The company, first known as Trinity Steel, was founded by C. J. Bender in Dallas in 1933. W. Ray Wallace, an engineering graduate of Louisiana Tech, worked for Dallas's Austin Bridge Company in 1944 before joining the company in 1946 as its seventeenth employee. At the time Trinity Steel manufactured butane tanks in a Dallas County mule barn. In 1958 Trinity Steel merged with Dallas Tank Company, which was also founded in 1933, and Ray Wallace became the new firm's president and first chief executive officer. At the time Trinity had revenues reaching $2.5 million and employed 200 workers. While some employees of the firm in other states eventually unionized, Texas workers never formed a union. For a time the company profited by producing larger tanks that enabled it to enter the petroleum business and do steel fabrication for refineries. In addition, to free up capital, it established an investment company to buy trucks and lease them back to the firm. Nonetheless, by 1957 Trinity faced competition and declines in the petroleum industry. Dallas Tank, Trinity Steel, and Bender-Wallace Development Company merged in 1958 to form Trinity Industries, Incorporated, and went public.

1970s

In 1970 Trinity diversified with the acquisition of 153 acres of land adjacent to the Dallas-Fort Worth International Airport and in 1971 established its first real estate subsidiary. Acquisition of Mosher Steel in 1973, after initially contracting work out to them, enhanced the company's structural business.
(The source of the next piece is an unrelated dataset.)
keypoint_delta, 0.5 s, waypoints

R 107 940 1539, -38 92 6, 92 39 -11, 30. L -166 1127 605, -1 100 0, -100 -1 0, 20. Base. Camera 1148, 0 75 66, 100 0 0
Among projects completed by the firm's structural division were the Texas Stadium, New York's World Trade Center, the Balboa Bridge in Panama, the Pennzoil Building, and two buildings in Moscow. Although Trinity began fabricating railway tank car bodies as a subcontractor to Richmond Tank Car and Union Tank Car as early as 1966, in 1978 Trinity began producing complete tank and covered hopper rail cars in association with Quick Car of Fort Worth, Texas, which Trinity later absorbed.

1980s

By the 1980s two subsidiaries, Gamble's Incorporated of Alabama and Mosher Steel of Texas, manufactured structural products including materials for drilling platforms, highway bridge components, commercial-high-rise buildings, and other girders and beams. The firm's marine subsidiary, Equitable Shipyards, produced LASH or Lighter Aboard Ship barges, riverboats for use by Hilton Hotels, and other craft for industrial uses. Hackney, Incorporated, its metal components subsidiary, produced materials for piping systems. Trinity produced completed railcars, including tank cars, covered and open hoppers, and gondolas to transport chemicals, coal, structural steel and other commodities, at locations in Oklahoma City, Oklahoma, and Longview, Texas, and held two railcar leasing subsidiaries. The company also produced containers for fertilizer, liquified petroleum gas, and nuclear fuel and waste. In 1981 Trinity acquired a metal fabrication firm at Channelview, Texas, and Babcock & Wilcox plants in Elkhart, Indiana, and Koppel, Pennsylvania, and in 1983 it acquired Halter Marine. In 1984 Trinity absorbed Quick Car and acquired the railcar designs and production facilities of the Pullman-Standard Car Manufacturing Company, once the largest railcar manufacturer in North America. That same year Trinity also acquired the railcar designs of General American Transportation Corporation. In 1986 the rail car designs and production facilities of Greenville Steel Car Company were purchased, including the auto rack designs of Portec-Paragon. Also acquired in 1986 were the railcar designs of North American Car Corporation, and in 1987 Ortner Freight Car was acquired. These combined acquisitions made Trinity the largest rail car manufacturer in North America.

1990s

"In the 1990s expansion continued with the acquisition of the Transit Mix Concrete and Materials Company of Beaumont, Texas, Beiard Industries, Syro Steel and Stearns Airport Equipment of Fort Worth, Texas. By 1993 revenues exceeded $1.5 billion, and the firm employed 13,000 people." In 1998 Trinity acquired the Differential Steel Car Company , which designed and built specialty rail cars. That same year Trinity also opened a rail car production plant in Monclova, Mexico.

2001

In 2001 Trinity Industries acquired the designs and production facilities of Thrall Car Manufacturing Company, then North America's second largest producer of railroad freight cars.

2002-2003

Trinity consolidated its rail car building operations under the name Trinity Rail Group , and then shortened the name to TrinityRail.

June 2006

The company completed the sale of its weld pipe fittings business.

August 2006

The company sold its European Rail business to International Railway Systems S.A.

December 2006

During the year ended December 31, 2006, it made two acquisitions in the Construction Products Group.

April 2007

The company's subsidiary, Transit Mix Concrete & Materials Company, acquired a combined group of East Texas asphalt, ready mix concrete and aggregates businesses operating under the name Armor Materials.

November 2018

The company’s Energy Equipment Group - Trinity Containers - was spun off forming Arcosa Inc. .


Mission
Arcosa is dedicated to the growth and success of its people and customers. Our mission is to provide innovative and value-creating solutions that enable our customers to succeed in today’s competitive markets.

Vision
Our vision is to be the most trusted and respected infrastructure solutions supplier in the world.

Key Team

Mr. Reid S. Essl (Group Pres)

Mr. Kerry S. Cole (Group Pres)

Mr. Jesse E. Collins Jr. (Group Pres)

Ms. Mary E. Henderson (Chief Accounting Officer)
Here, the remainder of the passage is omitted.